Date: 30 december 2024
Version: 1.1
Article 1 – Applicability
1.1 These terms and conditions apply to all offers, quotations, assignments, and agreements with KempenSoft B.V., located at Vierschaar 3, 5531GV Bladel, The Netherlands.
1.2 The term “Client” refers to any individual or legal entity to whom an offer is directed or with whom an agreement is concluded.
1.3 Deviations from these terms are only valid if expressly agreed upon in writing.
1.4 If one or more provisions in these terms are deemed void or invalid, the remaining provisions remain fully effective. The parties will consult to agree on replacements for any invalid provisions.
1.5 The Client must designate a single contact person (“Account Manager”) within their organisation who is authorised to act on behalf of the Client for all matters related to the agreement. The Client is responsible for notifying KempenSoft of any changes to the Account Manager or their contact details.
Article 2 – Offers, Pricing, and Agreements
2.1 Offers and pricing by KempenSoft are non-binding and remain valid for 90 days unless otherwise stated.

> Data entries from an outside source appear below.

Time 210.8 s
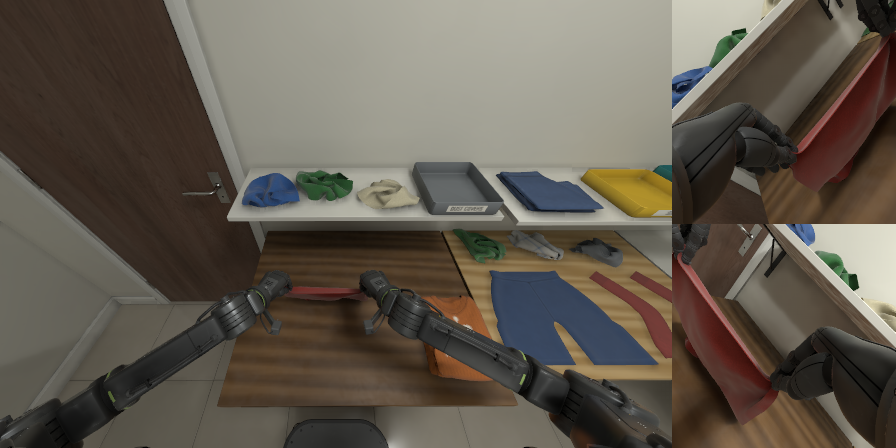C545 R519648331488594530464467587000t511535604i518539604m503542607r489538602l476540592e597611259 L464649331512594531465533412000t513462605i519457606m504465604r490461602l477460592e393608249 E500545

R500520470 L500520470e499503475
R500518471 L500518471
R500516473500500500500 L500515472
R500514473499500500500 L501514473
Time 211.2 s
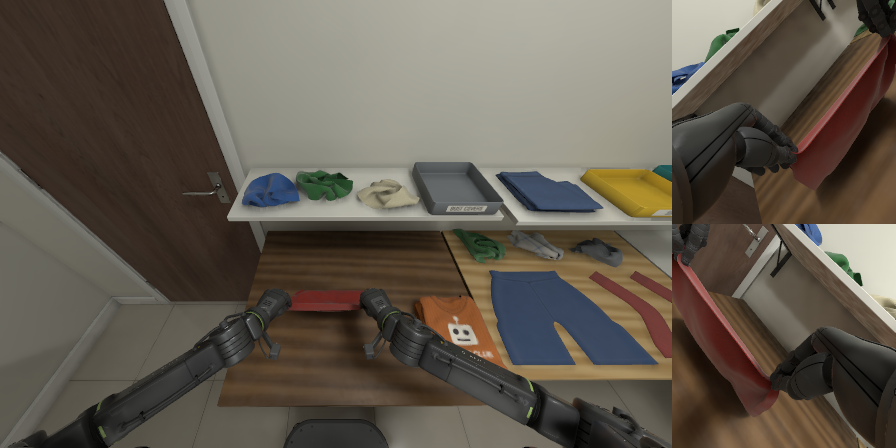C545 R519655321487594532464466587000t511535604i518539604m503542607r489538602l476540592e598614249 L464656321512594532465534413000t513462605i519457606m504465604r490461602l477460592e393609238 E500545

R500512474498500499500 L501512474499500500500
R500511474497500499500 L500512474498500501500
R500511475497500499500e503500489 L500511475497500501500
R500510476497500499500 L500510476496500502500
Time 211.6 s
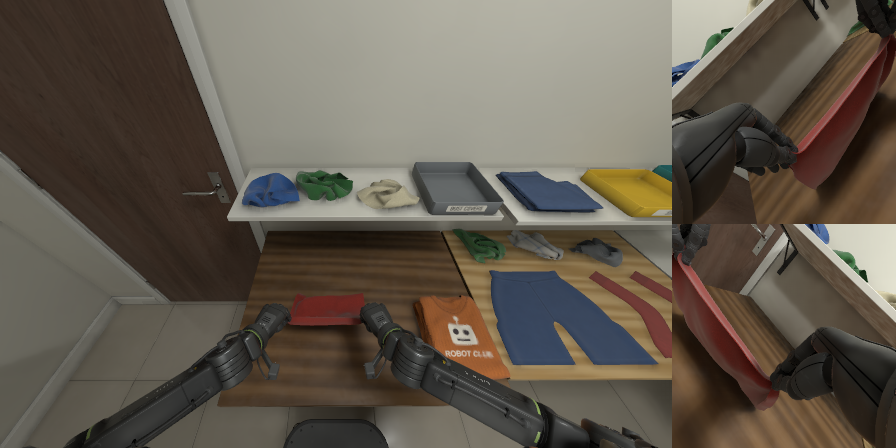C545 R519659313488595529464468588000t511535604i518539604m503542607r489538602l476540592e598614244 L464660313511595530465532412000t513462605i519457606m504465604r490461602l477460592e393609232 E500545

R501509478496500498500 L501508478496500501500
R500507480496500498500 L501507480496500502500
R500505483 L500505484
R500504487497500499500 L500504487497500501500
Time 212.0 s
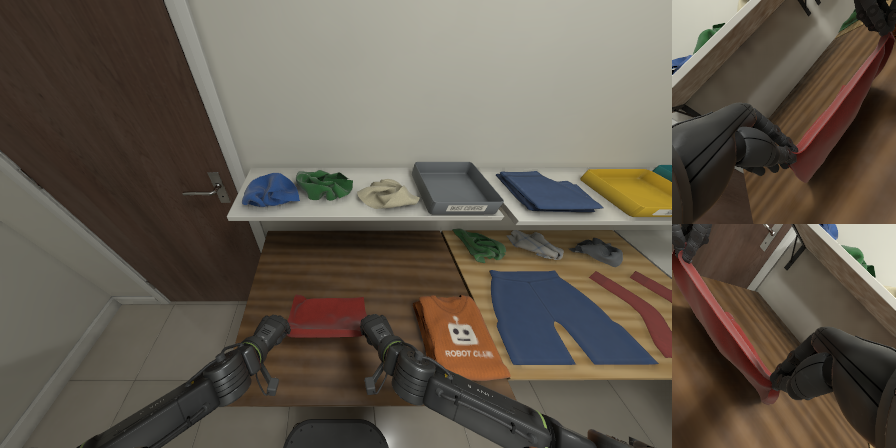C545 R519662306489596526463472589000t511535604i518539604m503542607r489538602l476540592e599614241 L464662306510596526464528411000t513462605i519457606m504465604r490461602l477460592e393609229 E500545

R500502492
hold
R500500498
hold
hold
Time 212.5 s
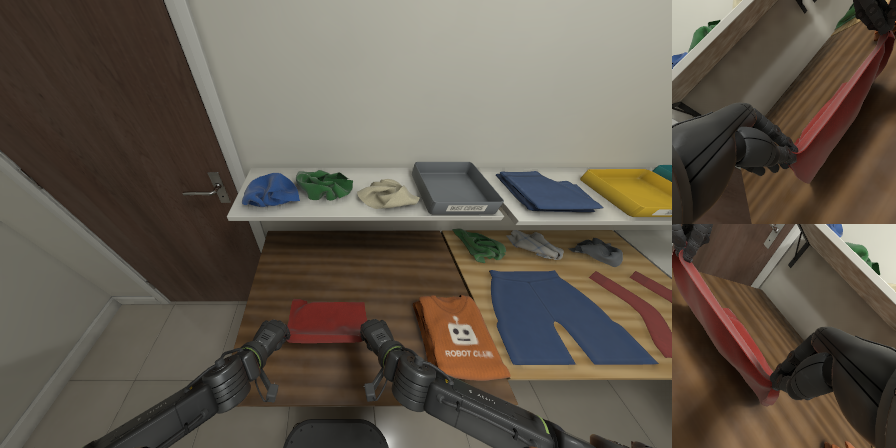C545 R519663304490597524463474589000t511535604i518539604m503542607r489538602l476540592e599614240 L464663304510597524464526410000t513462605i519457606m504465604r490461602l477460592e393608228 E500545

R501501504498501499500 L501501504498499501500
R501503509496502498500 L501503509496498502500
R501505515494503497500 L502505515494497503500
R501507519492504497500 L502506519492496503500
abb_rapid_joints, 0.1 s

2.2 Prices and rates are exclusive of VAT and other applicable taxes unless explicitly specified.
2.3 Agreements are formed upon written acceptance of the offer by the Client or the commencement of work by KempenSoft.
2.4 Offers do not automatically apply to future agreements.
2.5 KempenSoft reserves the right to refuse or terminate assignments that violate legal or regulatory provisions without liability for damages.
Article 3 – Execution of the Agreement
3.1 KempenSoft will execute agreements with the utmost care, skill, and professionalism. The commitment is an obligation of effort, not guaranteed results, unless expressly agreed otherwise.
3.2 KempenSoft may subcontract work to third parties if necessary for proper execution.
3.3 The Client is responsible for timely provision of all data and resources required for the agreement’s execution. Delays due to insufficient data may result in additional costs or suspension of services.
3.4 If project costs exceed the estimated amount by more than 5%, both parties will discuss the continuation of services and associated expenses.
3.5 Changes requested during the project execution may result in additional costs (“Additional Work”), subject to mutual agreement or a new contract.
Article 4 – Pricing and Payment
4.1 Payments must be made within 14 days from the invoice date, unless otherwise agreed in writing.
4.2 Late payments incur statutory interest and collection costs, including legal and administrative expenses.
4.3 KempenSoft may issue invoices on an advance or instalment basis.
4.4 Disputes regarding invoices do not suspend the Client’s payment obligation.
Article 5 – Termination of the Agreement
5.1 KempenSoft may terminate the agreement with immediate effect in the event of:
• The Client failing to fulfil their contractual obligations.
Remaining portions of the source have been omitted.